Don’t count the cash market out quite yet. Despite the previous day’s 9-cent drop by April futures and warming trends returning spring temperatures to much of the South, prices were up at virtually all points Tuesday — in most cases by larger amounts than on Monday.

It seems that the generally milder weather expected in many areas following a cold weekend isn’t materializing quite as much as previously thought. Also, expectations of a storage injection being reported for last week may have become something of a self-fulfilling prophecy as buying gas to put into storage adds a little extra demand to the market.

A loss of about a nickel by the Florida citygate was the sole exception to numbers ranging from flat to up a little more than a dime everywhere else.

Although it can’t be counted on to further sustain the cash price rally of Monday and Tuesday, the screen rebound of 5.1 cents on Tuesday (see related story) will provide a modicum of support for cash trading Wednesday.

April futures continued to trade a nickel or so higher than Henry Hub for the second straight day Tuesday.
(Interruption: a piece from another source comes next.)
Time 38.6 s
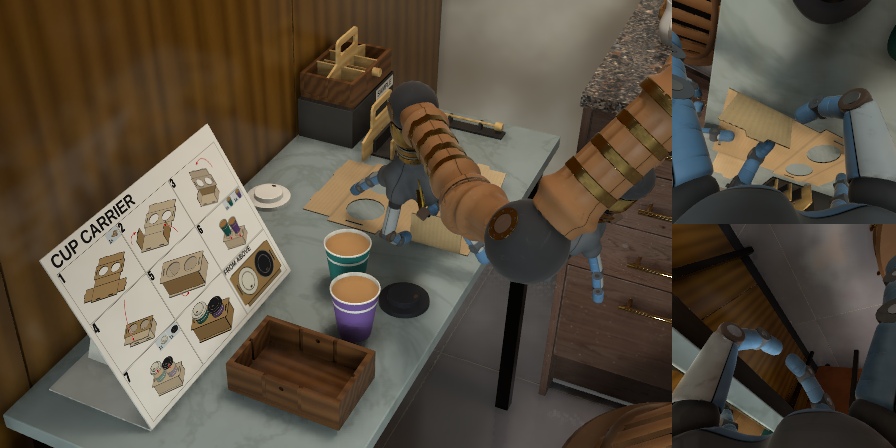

Heating load remains higher than previously expected as lows in the 20s and 30s will persist through Wednesday in Canada, the Rockies and Midwest, while the 20s through low 40s dominate the Northeast forecast. It was snowing fairly heavily in Denver Tuesday, according to The Weather Channel, and snowfall will be fairly slow to exit both Colorado and New Mexico.

Meanwhile, temperatures will be peaking in the 70s throughout most of the South Wednesday, and while still on the cool side, the West Coast will be warming from a rare early-spring chill.
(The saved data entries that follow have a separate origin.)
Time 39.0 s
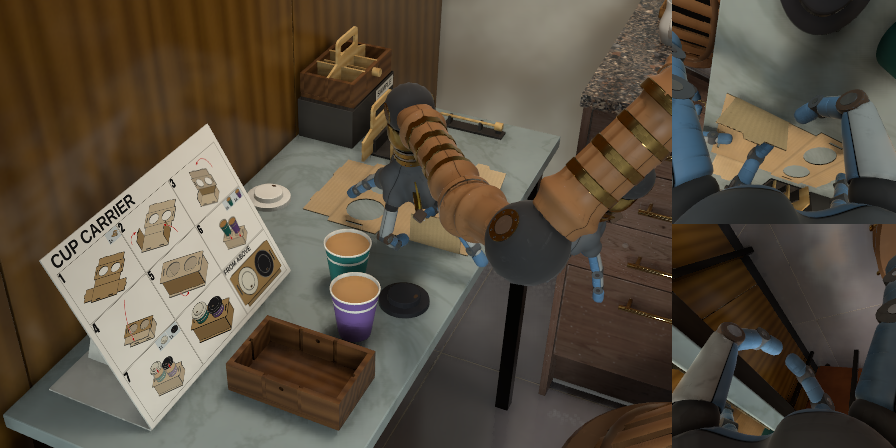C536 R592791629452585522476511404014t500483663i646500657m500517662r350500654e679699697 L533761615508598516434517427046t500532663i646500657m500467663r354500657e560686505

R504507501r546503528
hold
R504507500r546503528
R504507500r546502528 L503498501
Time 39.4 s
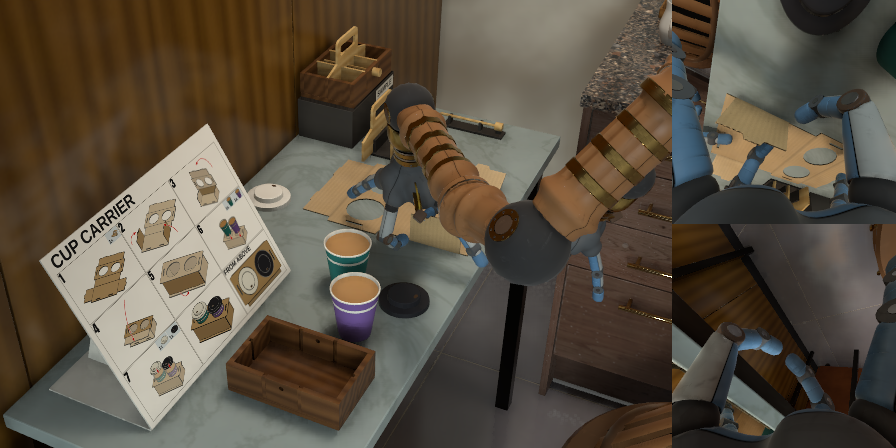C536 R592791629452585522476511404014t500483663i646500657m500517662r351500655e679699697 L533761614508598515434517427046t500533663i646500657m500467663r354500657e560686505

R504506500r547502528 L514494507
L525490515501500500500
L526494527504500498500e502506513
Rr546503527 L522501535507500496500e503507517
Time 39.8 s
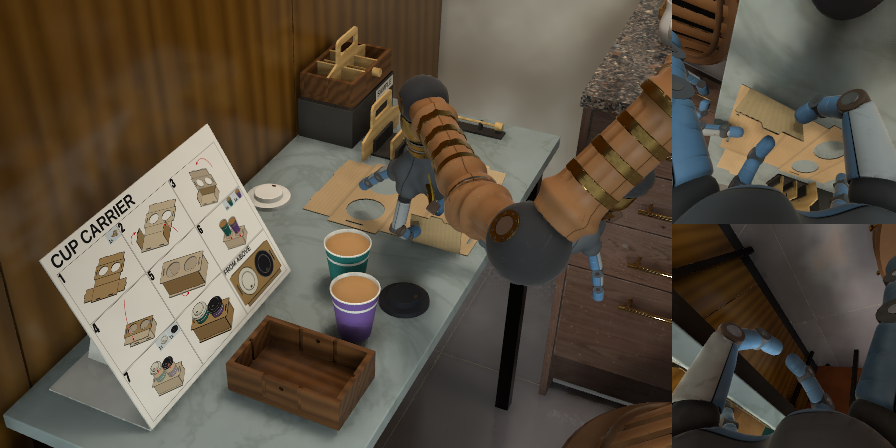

Quotes rose a few cents each at the Southern California border, PG&E citygate and Malin despite both SoCalGas and PG&E having high-linepack OFOs in effect for Wednesday (see Transportation Notes).

Southern Natural Gas provided some evidence to support several analysts’ belief that the storage report being issued Thursday will show the year’s first net build — nearly two weeks before the traditional injection season begins. Southern said that as of March 18 working gas inventory at its system’s two facilities stood at 21.5 Bcf, or 36% of total capacity of 60 Bcf. The pipeline had pegged the volume a week earlier (as of March 11) at 20.6 Bcf (34%), or 0.9 Bcf less than its most recent report.
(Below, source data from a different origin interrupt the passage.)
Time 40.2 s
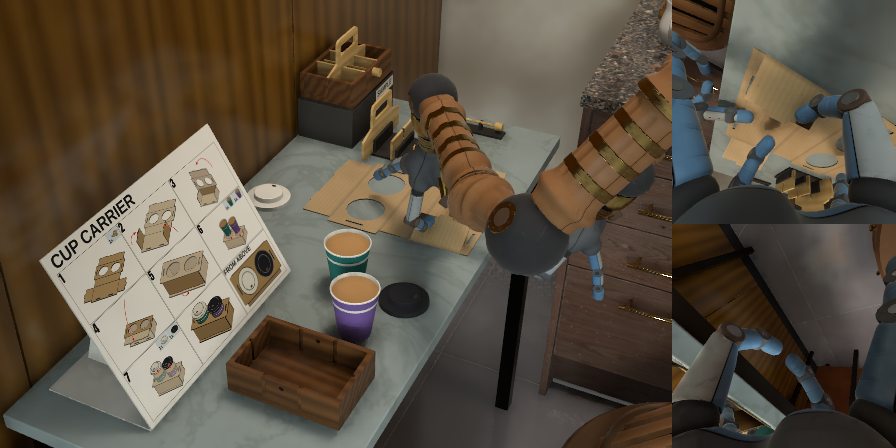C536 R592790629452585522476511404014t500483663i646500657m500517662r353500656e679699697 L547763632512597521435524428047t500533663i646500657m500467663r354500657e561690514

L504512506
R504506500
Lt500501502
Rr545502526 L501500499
The Kern River bulletin board gave some indication of why the Rockies market was flat to slightly higher for the most part Monday (in addition to regional low temperatures remaining in the 20s). Monday’s Intraday 2 cycle scheduled capacity at Coyote Creek Compressor Station was 1,757,956 Dth, leaving 111,913 Dth available. However, in Evening cycle nominations for Tuesday, scheduled quantities had jumped to 1,836,270 Dth, leaving only 38,730 Dth available. Similar, although somewhat smaller, volume increases occurred on those days at the Muddy Creek and Veyo compressor stations, Kern River said. Prices into the pipe rose about another nickel Tuesday.

A Midcontinent producer noted that OGT quotes were about a dime higher than those of its neighboring Midcontinent pipes Tuesday. Sooner State weather isn’t especially cold, he said, but he thought the intrastate’s extra firmness was likely a result of low available capacity. Also, imbalance makeups may have played a part, he said, because Oklahoma weather has been a little colder lately than what some traders had anticipated. However, the forecast is for milder conditions toward the end of the week, he said.

The producer lamented that it’s been hard to trade with small companies recently “because they’re red [that is, not creditworthy] on ICE [IntercontinentalExchange].”

He reported hearing talk of Midcontinent baseload trading for April at index flat to index plus 0.25 cent, but added that there was nothing solid about it yet.

It’s still cold enough in the Upper Midwest for her company to buy spot gas each day, but not much because overall March is still a relatively moderate month, a marketer said. The most recent local snowfall was Saturday, she said, but it didn’t stick. Temperatures will stay pretty cold through Friday but should be “bouncing higher again” after that, she added.

Contrary to the old saying, Weather 2000 says March came in like a lion but also appears poised to go out like a lion rather than a lamb “as Canada flips to a polar trough.” The High Plains and Calgary area of Western Canada will continue to see relatively mild conditions as the transition from winter to spring proceeds, according to the New York City-based consulting firm, but polar air is likely to swing through the Midwest/Midcontinent area in the waning days of March. The pattern also supports further lake-effect and Northeast snowfalls, Weather 2000 said.

Stephen Smith of Stephen Smith Energy Associates is projecting a storage build of 5 Bcf for the week ending March 19, saying that is down from a previous estimate of 8 Bcf. Strategic Energy & Economic Research’s Ron Denhardt said he looks for an injection of 7 Bcf.